Martin Möller Geometry of strata of abelian differentials We compare the geometry of strata of abelian differentials with their older sibling, the moduli space of curve. In particular we address the questions of its Euler characteristic and its Kodaira dimension.
Rahul Pandharipande and Samir Canning Cohomology of the moduli of Abelian varieties, curves, and K3 surfaces We will discuss directions old and new in the study of the cohomologies of these moduli spaces (with many open questions).
Dan Petersen Hyperelliptic curves, the scanning map, and moments of quadratic \(L\)-functions I will explain a calculation of the stable cohomology of the moduli space of hyperelliptic curves, with coefficients in an arbitrary symplectic local system. The result is closely related to, and provides a geometric interpretation of, a series of conjectures on asymptotics of moments of families of quadratic \(L\)-functions. (Joint with J. Bergström, A. Diaconu and C. Westerland).
Pierre Py Complex geometry and higher finiteness properties of groups
Following C.T.C. Wall, we say that a group \(G\) is of type \(F_n\) if it has a classifying space (a \(K(G,1)\)) whose \(n\)-skeleton is finite. When \(n=1\) (resp. \(n=2\)) one recovers the condition of finite generation (resp. finite presentation). The study of examples of groups which are of type \(F_{n-1}\) but not of type \(F_n\) for some n has a long history (Stallings, Bestvina-Brady, ...). One says that these examples of groups have exotic finiteness properties. In this talk I will explain how to use complex geometry to build new examples of groups with exotic finiteness properties. Moreover, these new examples will be fundamental groups of smooth projective varieties. This is part of a joint work with F. Nicolás, which generalizes earlier works by Dimca, Papadima and Suciu, Llosa Isenrich and Bridson and Llosa Isenrich.

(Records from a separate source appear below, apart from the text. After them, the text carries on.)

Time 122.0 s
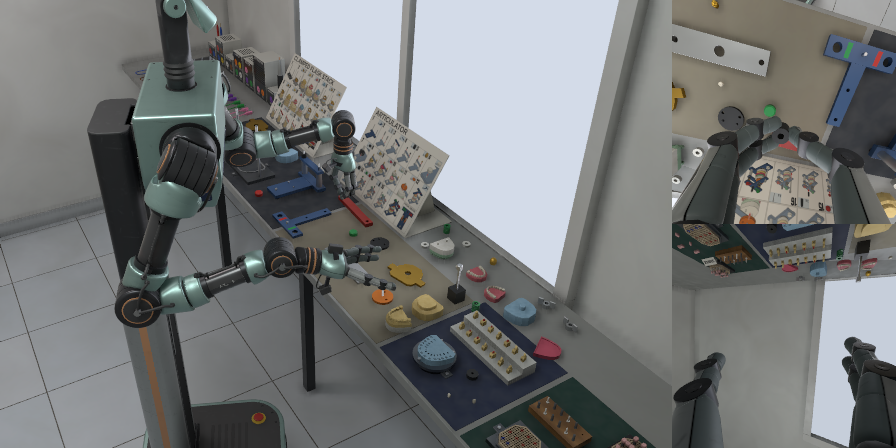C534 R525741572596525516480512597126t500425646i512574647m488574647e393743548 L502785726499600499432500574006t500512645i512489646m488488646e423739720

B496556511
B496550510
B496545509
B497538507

Claudiu Raicu Koszul modules The goal of my talk is to introduce the basic theory of Koszul modules, and discuss a number of applications and open problems related to them. Koszul modules were originally introduced by Papadima and Suciu as topological invariants of groups, but more recently a more algebraic theory has emerged, which has resulted in new proofs of the generic Green conjecture, the canonical ribbon conjecture, and a number of interesting consequences to the study of algebraic varieties and that of finitely generated groups. Joint work with M. Aprodu, G. Farkas, S. Papadima, S. Sam, A. Suciu, J. Weyman.
Rohini Ramadas Complex dynamics: degenerations, and irreducibility problems
\(\mathrm{Per}_n\) is an affine algebraic curve, defined over \(\mathbb{Q}\), parametrizing (up to change of coordinates) degree-2 self-morphisms of \(\mathbb{P}^1\) with an \(n\)-periodic ramification point. The \(n\)-th Gleason polynomial \(G_n\) is a polynomial in one variable with \(\mathbb{Z}\)-coefficients, whose vanishing locus parametrizes (up to change of coordinates) degree-2 self-morphisms of \(\mathbb{C}\) with an \(n\)-periodic ramification point. Two long-standing open questions in complex dynamics are: (1) Is \(\mathrm{Per}_n\) irreducible over \(\mathbb{C}\)? (2) Is \(G_n\) irreducible over \(\mathbb{Q}\)? We show that if \(G_n\) is irreducible over \(\mathbb{Q}\), then \(\mathrm{Per}_n\) is irreducible over \(\mathbb{C}\). In order to do this, we find a \(\mathbb{Q}\)-rational smooth point of a projective completion of \(\mathrm{Per}_n\). This \(\mathbb{Q}\)-rational smooth point represents a special degeneration of degree-2 morphisms, and as such admits an interpretation in terms of tropical geometry.
Frank-Olaf Schreyer Extensions of projective varieties and paracanonical curves of genus 6 A paracanonical curve is by definition a curve embedded by the complete linear series corresponding to the tensor product of the canonical bundle with a line bundle of degree 0. In this talk we introduce a computationally accessible approach to compute extensions of varieties \(X\) to varieties admitting \(X\) as a hyperplane section. We illustrate this in case of a general paraconical curve of genus 8, where it turns out there are precisely 26 irreducible families of extensions to surfaces \(S\) in 5-dimensional projective space.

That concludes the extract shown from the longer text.